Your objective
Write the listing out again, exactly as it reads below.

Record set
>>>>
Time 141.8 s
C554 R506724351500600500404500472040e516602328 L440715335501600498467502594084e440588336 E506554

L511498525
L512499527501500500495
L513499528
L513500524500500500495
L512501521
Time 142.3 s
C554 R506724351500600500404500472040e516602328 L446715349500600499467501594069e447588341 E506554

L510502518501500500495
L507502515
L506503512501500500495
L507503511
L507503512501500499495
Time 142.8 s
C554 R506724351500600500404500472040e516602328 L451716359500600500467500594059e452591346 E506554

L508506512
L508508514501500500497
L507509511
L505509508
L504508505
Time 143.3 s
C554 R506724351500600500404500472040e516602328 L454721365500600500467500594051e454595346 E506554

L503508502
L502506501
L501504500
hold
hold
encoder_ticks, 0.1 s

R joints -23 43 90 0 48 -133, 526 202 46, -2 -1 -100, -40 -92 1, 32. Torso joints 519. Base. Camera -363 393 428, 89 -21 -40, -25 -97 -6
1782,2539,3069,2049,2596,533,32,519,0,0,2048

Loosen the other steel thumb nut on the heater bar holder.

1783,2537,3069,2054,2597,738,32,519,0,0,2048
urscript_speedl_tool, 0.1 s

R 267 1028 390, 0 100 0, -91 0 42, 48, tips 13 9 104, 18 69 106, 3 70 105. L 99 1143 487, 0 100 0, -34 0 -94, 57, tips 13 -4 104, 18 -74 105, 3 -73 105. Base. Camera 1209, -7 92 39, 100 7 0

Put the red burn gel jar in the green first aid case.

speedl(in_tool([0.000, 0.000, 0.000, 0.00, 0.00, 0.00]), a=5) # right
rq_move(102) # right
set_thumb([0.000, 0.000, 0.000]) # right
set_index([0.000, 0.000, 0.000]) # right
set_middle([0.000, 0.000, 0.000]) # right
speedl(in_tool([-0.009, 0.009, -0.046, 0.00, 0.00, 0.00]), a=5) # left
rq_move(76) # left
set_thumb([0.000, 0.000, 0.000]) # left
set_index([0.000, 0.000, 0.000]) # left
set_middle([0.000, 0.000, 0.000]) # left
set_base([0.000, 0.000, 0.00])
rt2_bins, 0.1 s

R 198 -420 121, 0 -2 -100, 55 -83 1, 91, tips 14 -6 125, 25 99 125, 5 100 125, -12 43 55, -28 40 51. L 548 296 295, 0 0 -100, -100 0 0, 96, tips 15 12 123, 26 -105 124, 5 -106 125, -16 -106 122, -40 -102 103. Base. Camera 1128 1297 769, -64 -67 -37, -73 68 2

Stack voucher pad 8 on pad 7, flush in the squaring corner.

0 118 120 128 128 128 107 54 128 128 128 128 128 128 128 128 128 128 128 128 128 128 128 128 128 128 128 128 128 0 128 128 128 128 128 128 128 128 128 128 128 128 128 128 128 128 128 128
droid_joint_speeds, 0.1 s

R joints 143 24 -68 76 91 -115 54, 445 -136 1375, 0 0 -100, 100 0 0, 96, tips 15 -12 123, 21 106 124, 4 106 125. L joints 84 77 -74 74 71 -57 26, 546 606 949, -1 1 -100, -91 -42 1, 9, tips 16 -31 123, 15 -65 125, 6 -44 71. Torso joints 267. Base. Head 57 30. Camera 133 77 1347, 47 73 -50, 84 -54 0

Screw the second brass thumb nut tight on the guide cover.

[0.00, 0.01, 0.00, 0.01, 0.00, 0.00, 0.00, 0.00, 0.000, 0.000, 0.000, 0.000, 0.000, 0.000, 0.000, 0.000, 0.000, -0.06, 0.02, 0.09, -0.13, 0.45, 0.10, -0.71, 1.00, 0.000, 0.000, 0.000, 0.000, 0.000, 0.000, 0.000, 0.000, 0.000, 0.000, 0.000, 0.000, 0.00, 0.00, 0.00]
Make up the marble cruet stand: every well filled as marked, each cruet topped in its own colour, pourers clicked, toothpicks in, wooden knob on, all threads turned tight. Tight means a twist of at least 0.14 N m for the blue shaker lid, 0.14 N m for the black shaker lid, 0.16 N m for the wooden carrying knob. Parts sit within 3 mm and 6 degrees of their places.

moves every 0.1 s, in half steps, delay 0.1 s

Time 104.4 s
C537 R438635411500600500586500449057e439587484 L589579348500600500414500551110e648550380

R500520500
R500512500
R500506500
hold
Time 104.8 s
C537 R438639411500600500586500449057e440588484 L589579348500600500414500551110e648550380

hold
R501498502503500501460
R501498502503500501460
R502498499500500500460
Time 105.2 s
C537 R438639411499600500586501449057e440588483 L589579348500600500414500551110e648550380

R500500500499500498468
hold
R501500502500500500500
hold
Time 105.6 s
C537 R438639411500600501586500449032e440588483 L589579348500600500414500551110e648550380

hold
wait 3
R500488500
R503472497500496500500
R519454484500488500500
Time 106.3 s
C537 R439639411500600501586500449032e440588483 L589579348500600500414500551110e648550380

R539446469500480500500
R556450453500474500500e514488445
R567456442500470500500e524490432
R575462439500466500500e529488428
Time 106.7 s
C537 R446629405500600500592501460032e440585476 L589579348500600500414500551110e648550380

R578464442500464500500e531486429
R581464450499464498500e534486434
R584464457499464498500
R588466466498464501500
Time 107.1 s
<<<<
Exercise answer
Time 141.8 s
C554 R506724351500600500404500472040e516602328 L440715335501600498467502594084e440588336 E506554

L511498525
L512499527501500500495
L513499528
L513500524500500500495
L512501521
Time 142.3 s
C554 R506724351500600500404500472040e516602328 L446715349500600499467501594069e447588341 E506554

L510502518501500500495
L507502515
L506503512501500500495
L507503511
L507503512501500499495
Time 142.8 s
C554 R506724351500600500404500472040e516602328 L451716359500600500467500594059e452591346 E506554

L508506512
L508508514501500500497
L507509511
L505509508
L504508505
Time 143.3 s
C554 R506724351500600500404500472040e516602328 L454721365500600500467500594051e454595346 E506554

L503508502
L502506501
L501504500
hold
hold
encoder_ticks, 0.1 s

R joints -23 43 90 0 48 -133, 526 202 46, -2 -1 -100, -40 -92 1, 32. Torso joints 519. Base. Camera -363 393 428, 89 -21 -40, -25 -97 -6
1782,2539,3069,2049,2596,533,32,519,0,0,2048

Loosen the other steel thumb nut on the heater bar holder.

1783,2537,3069,2054,2597,738,32,519,0,0,2048
urscript_speedl_tool, 0.1 s

R 267 1028 390, 0 100 0, -91 0 42, 48, tips 13 9 104, 18 69 106, 3 70 105. L 99 1143 487, 0 100 0, -34 0 -94, 57, tips 13 -4 104, 18 -74 105, 3 -73 105. Base. Camera 1209, -7 92 39, 100 7 0

Put the red burn gel jar in the green first aid case.

speedl(in_tool([0.000, 0.000, 0.000, 0.00, 0.00, 0.00]), a=5) # right
rq_move(102) # right
set_thumb([0.000, 0.000, 0.000]) # right
set_index([0.000, 0.000, 0.000]) # right
set_middle([0.000, 0.000, 0.000]) # right
speedl(in_tool([-0.009, 0.009, -0.046, 0.00, 0.00, 0.00]), a=5) # left
rq_move(76) # left
set_thumb([0.000, 0.000, 0.000]) # left
set_index([0.000, 0.000, 0.000]) # left
set_middle([0.000, 0.000, 0.000]) # left
set_base([0.000, 0.000, 0.00])
rt2_bins, 0.1 s

R 198 -420 121, 0 -2 -100, 55 -83 1, 91, tips 14 -6 125, 25 99 125, 5 100 125, -12 43 55, -28 40 51. L 548 296 295, 0 0 -100, -100 0 0, 96, tips 15 12 123, 26 -105 124, 5 -106 125, -16 -106 122, -40 -102 103. Base. Camera 1128 1297 769, -64 -67 -37, -73 68 2

Stack voucher pad 8 on pad 7, flush in the squaring corner.

0 118 120 128 128 128 107 54 128 128 128 128 128 128 128 128 128 128 128 128 128 128 128 128 128 128 128 128 128 0 128 128 128 128 128 128 128 128 128 128 128 128 128 128 128 128 128 128
droid_joint_speeds, 0.1 s

R joints 143 24 -68 76 91 -115 54, 445 -136 1375, 0 0 -100, 100 0 0, 96, tips 15 -12 123, 21 106 124, 4 106 125. L joints 84 77 -74 74 71 -57 26, 546 606 949, -1 1 -100, -91 -42 1, 9, tips 16 -31 123, 15 -65 125, 6 -44 71. Torso joints 267. Base. Head 57 30. Camera 133 77 1347, 47 73 -50, 84 -54 0

Screw the second brass thumb nut tight on the guide cover.

[0.00, 0.01, 0.00, 0.01, 0.00, 0.00, 0.00, 0.00, 0.000, 0.000, 0.000, 0.000, 0.000, 0.000, 0.000, 0.000, 0.000, -0.06, 0.02, 0.09, -0.13, 0.45, 0.10, -0.71, 1.00, 0.000, 0.000, 0.000, 0.000, 0.000, 0.000, 0.000, 0.000, 0.000, 0.000, 0.000, 0.000, 0.00, 0.00, 0.00]
Make up the marble cruet stand: every well filled as marked, each cruet topped in its own colour, pourers clicked, toothpicks in, wooden knob on, all threads turned tight. Tight means a twist of at least 0.14 N m for the blue shaker lid, 0.14 N m for the black shaker lid, 0.16 N m for the wooden carrying knob. Parts sit within 3 mm and 6 degrees of their places.

moves every 0.1 s, in half steps, delay 0.1 s

Time 104.4 s
C537 R438635411500600500586500449057e439587484 L589579348500600500414500551110e648550380

R500520500
R500512500
R500506500
hold
Time 104.8 s
C537 R438639411500600500586500449057e440588484 L589579348500600500414500551110e648550380

hold
R501498502503500501460
R501498502503500501460
R502498499500500500460
Time 105.2 s
C537 R438639411499600500586501449057e440588483 L589579348500600500414500551110e648550380

R500500500499500498468
hold
R501500502500500500500
hold
Time 105.6 s
C537 R438639411500600501586500449032e440588483 L589579348500600500414500551110e648550380

hold
wait 3
R500488500
R503472497500496500500
R519454484500488500500
Time 106.3 s
C537 R439639411500600501586500449032e440588483 L589579348500600500414500551110e648550380

R539446469500480500500
R556450453500474500500e514488445
R567456442500470500500e524490432
R575462439500466500500e529488428
Time 106.7 s
C537 R446629405500600500592501460032e440585476 L589579348500600500414500551110e648550380

R578464442500464500500e531486429
R581464450499464498500e534486434
R584464457499464498500
R588466466498464501500
Time 107.1 s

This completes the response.